Dr. Srinivas and colleagues studied the effect of giving patients about to undergo invasive interventional radiology procedures special two-page brochures written at the “sixth- to eighth-grade health literacy level” describing the usual benefits, risks, and alternatives to the procedure, prior to having the standard informed consent meeting with their physician. The interventional radiologists performing the procedures were blinded as to which patients did (or did not) receive the educational brochures beforehand; the physicians spent the same amount of time with the patients discussing the procedure and obtaining consent.
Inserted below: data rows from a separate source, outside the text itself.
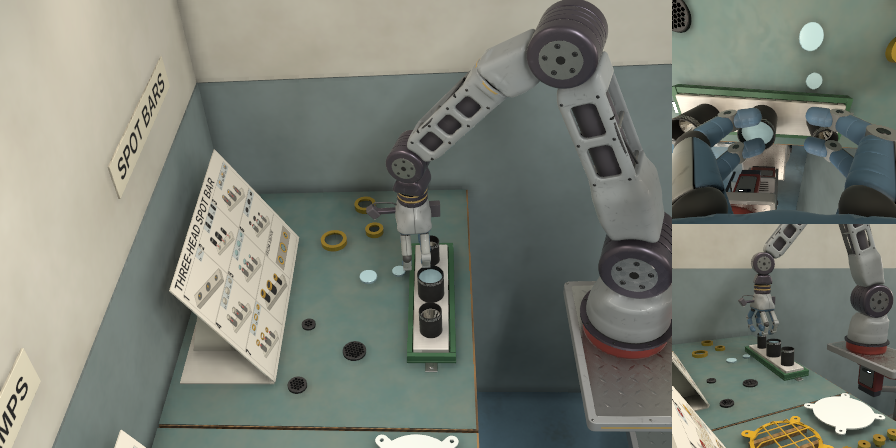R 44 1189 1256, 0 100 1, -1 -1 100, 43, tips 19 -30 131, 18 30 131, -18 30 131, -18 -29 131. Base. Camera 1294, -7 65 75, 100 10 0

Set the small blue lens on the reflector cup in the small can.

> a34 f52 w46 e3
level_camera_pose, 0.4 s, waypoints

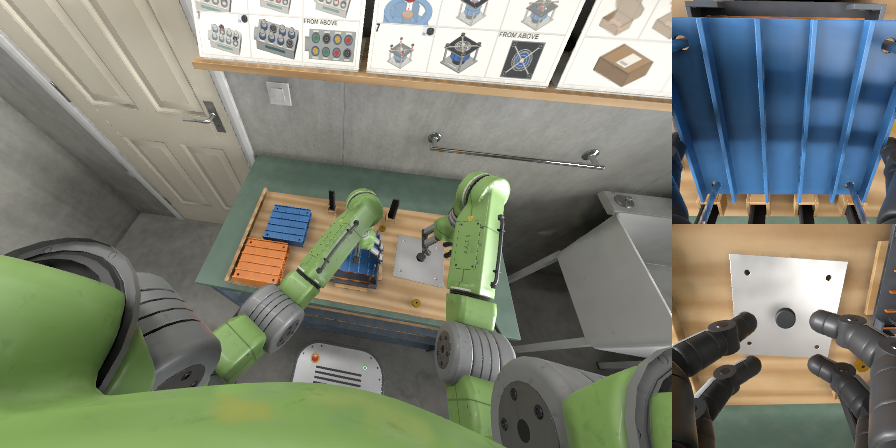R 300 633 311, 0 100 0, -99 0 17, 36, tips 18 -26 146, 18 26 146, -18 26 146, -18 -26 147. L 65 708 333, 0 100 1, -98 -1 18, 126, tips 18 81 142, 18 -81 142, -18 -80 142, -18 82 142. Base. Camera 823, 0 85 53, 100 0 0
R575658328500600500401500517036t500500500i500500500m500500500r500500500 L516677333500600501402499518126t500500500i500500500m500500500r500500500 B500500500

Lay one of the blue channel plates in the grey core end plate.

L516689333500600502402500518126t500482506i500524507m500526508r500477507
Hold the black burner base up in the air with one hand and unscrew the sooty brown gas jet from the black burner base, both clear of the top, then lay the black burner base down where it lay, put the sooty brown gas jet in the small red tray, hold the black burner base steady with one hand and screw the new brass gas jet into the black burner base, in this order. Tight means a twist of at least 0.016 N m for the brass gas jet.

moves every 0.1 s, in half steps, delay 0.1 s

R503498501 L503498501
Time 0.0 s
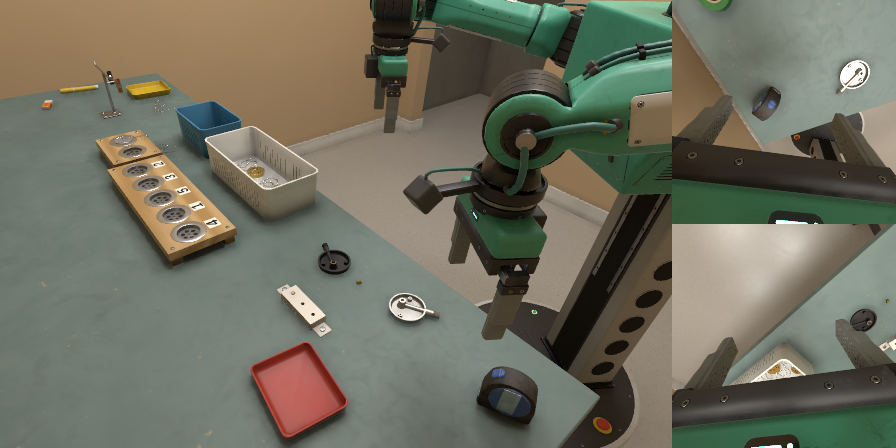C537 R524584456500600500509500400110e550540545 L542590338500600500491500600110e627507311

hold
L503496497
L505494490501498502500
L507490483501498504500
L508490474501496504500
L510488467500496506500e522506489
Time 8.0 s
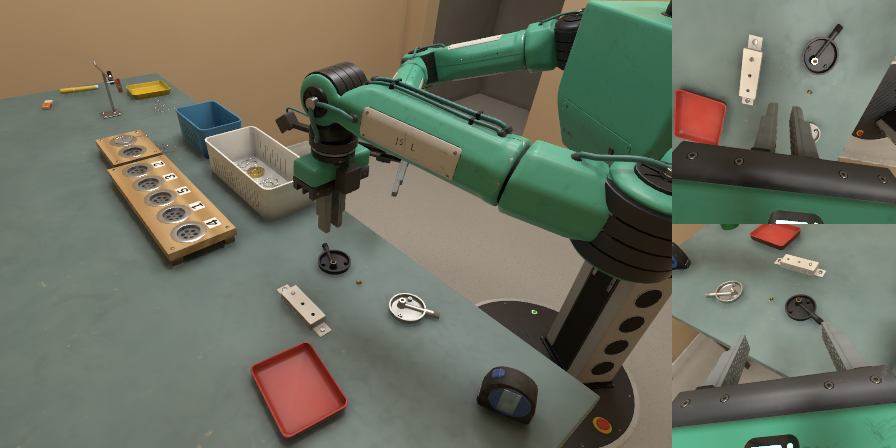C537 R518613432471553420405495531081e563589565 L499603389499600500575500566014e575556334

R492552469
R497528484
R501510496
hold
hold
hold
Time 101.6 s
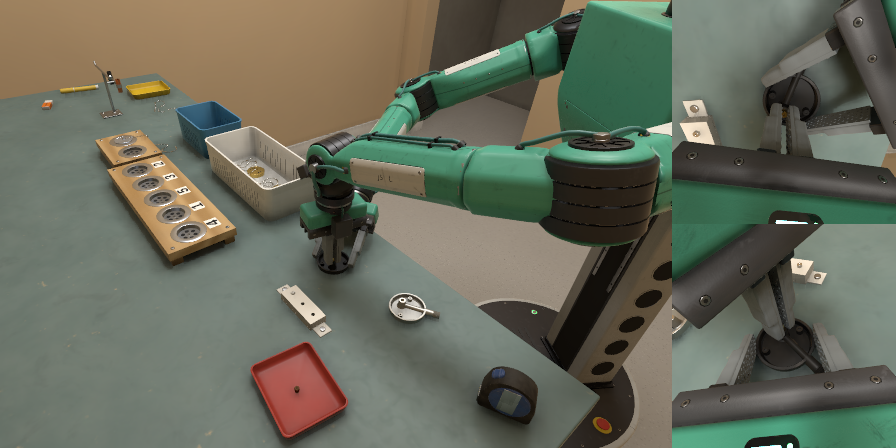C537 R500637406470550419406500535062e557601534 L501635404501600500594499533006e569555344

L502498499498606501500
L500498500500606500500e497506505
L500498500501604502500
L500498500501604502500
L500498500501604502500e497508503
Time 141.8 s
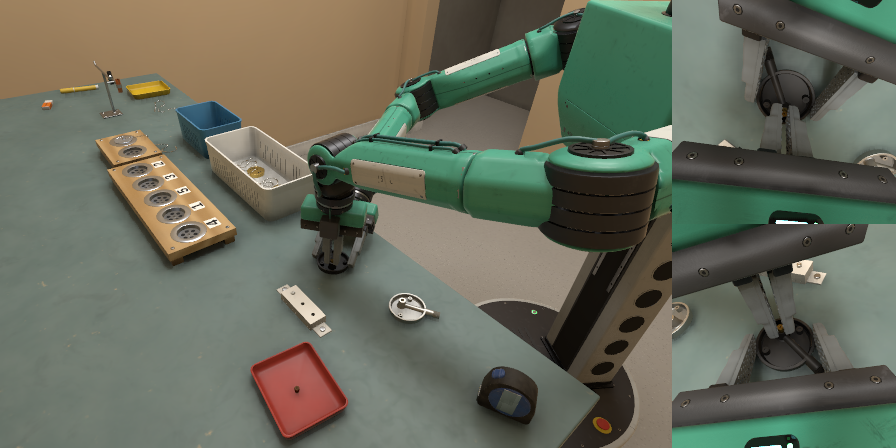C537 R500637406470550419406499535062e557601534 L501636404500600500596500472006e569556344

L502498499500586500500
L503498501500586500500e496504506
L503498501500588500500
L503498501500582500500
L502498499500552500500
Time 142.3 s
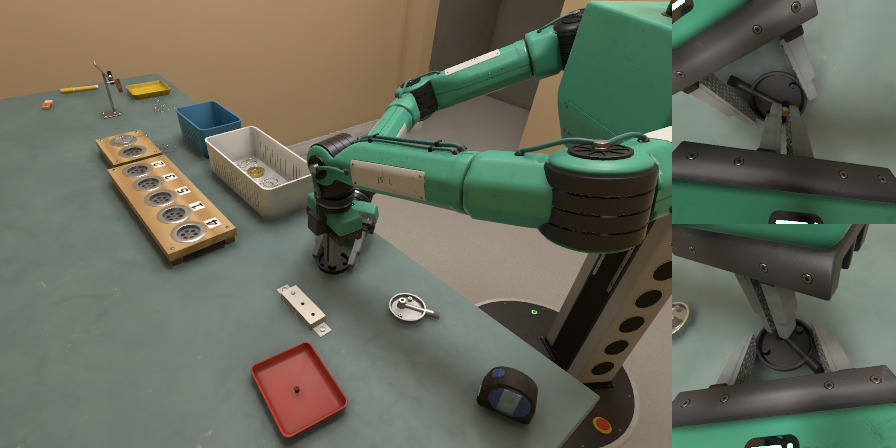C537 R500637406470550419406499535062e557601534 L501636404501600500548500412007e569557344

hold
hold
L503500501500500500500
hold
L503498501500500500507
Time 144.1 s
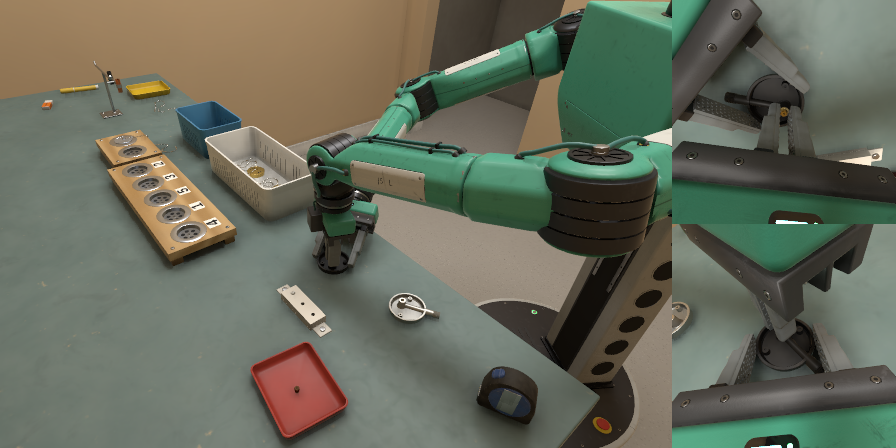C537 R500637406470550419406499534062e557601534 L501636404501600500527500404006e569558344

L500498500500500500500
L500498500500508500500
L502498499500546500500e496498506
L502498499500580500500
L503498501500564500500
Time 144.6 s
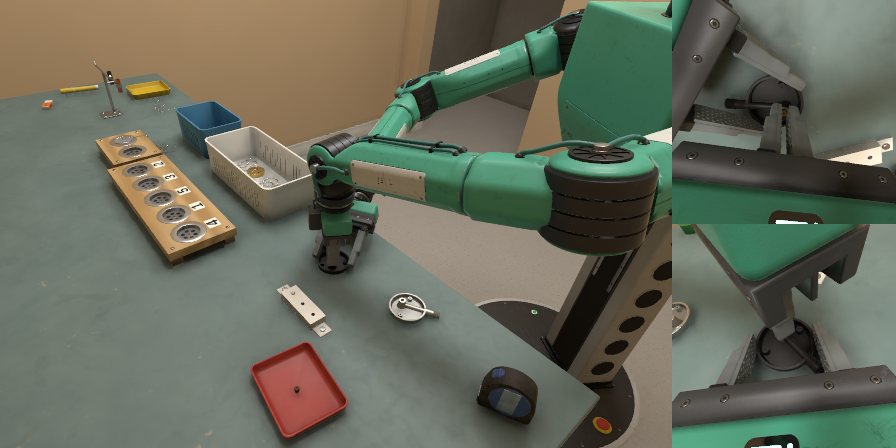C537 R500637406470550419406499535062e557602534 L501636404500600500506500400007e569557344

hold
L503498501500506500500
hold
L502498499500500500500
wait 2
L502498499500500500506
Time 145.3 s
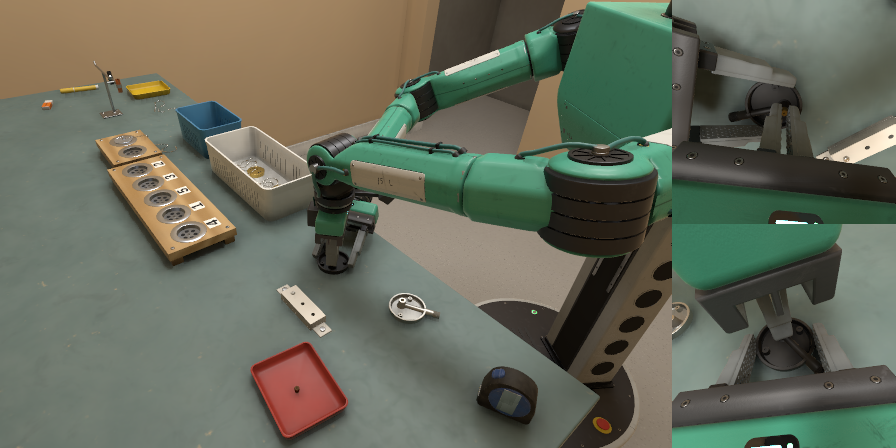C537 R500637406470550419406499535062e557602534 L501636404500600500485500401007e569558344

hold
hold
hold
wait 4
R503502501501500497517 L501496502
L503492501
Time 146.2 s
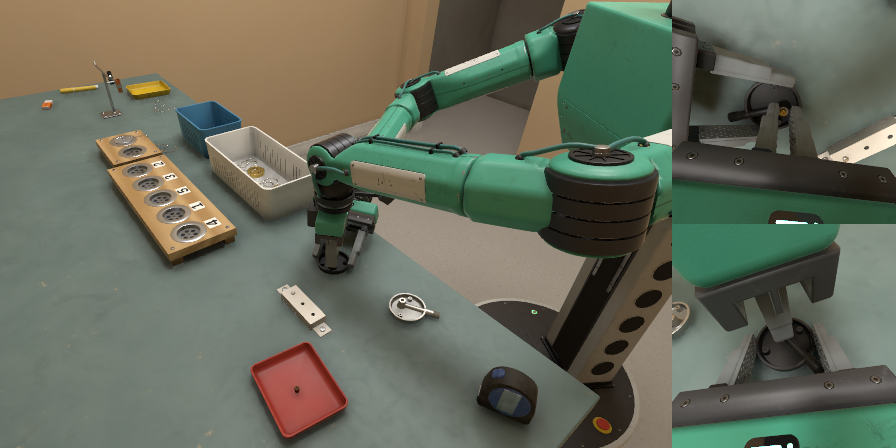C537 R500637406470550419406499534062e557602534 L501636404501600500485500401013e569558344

Interestingly, the researchers found that “patients who received a PDA before the visit reported significantly greater understanding of the procedure and its benefits, risks, and alternatives and were significantly more likely to feel that the clinician listened to them and answered all questions.” Furthermore, the use of the PDA did not slow down the workflow and required no “additional time or effort by the clinicians performing the consent conversations.”

Dr. Srinivas and colleagues noted that the key was well-vetted instructional material aimed at the “sixth- to eighth-grade health literacy level.” Unfortunately, they observe that most hospitals and medical centers typically provide educational material to patients “written above the mean reading level, with readability scores that were assessed as fairly difficult or difficult.”

One of my medical school professors used to emphasize that communications occurs only when the receiver has understood the intended message, not when the sender has transmitted the message. A doctor can use a thousand beautifully eloquent words to describe a procedure or a test result. But if the patient doesn’t grasp the intended meaning, then no communication has actually occurred! The work of Dr. Gottlieb, Dr. Srinivas, and their associates has shown how practicing physicians can more reliably communicate with their patients.

Of course, communications is a two-way street. Whenever patients can more accurately communicate their symptoms and concerns to their physicians, both will benefit. Physicians are trained to ask questions to elicit informative answers from patients. But patients can help if they learn basic methods of describing symptoms that will allow their doctor to more quickly narrow down the possibilities that could be causing their problems.

For example, Anne Asher, CPT, has written a nice guide for patients on how best to describe back pain to their physicians. Her article gives suggestions on how patients can describe various aspects of pain, including the intensity, location, timing, and quality of their pain. Words that describe timing might include “constant, intermittent, at night only, etc.” Words that describe pain quality might include “flickering,” “sharp,” “dull,” “shooting,” etc. (More examples can be found at the McGill Pain Questionnaire.)

Patients can also describe their symptoms in terms of how it affects their daily life activities — e.g., “I can no longer reach down to put my shoes on my feet because my back hurts too much when I bend that way.”

Again, patients do not necessarily need to know all the nuances of medical pain vocabulary. But to the extent they can use their own words to describe their internal experiences, they and their doctors can more fruitfully work together to arrive at an accurate diagnosis and an effective treatment plan.

I am a radiologist who specializes in interpreting MRI and CT scans. But I also recognize that the most effective tool for quality patient care is good communication between patients and doctors. A few well-chosen words can be worth a thousand high-tech pictures. The English language is a wonderful communications medium, and the skillful use of ordinary language can be a powerful tool to help both patients and physicians alike.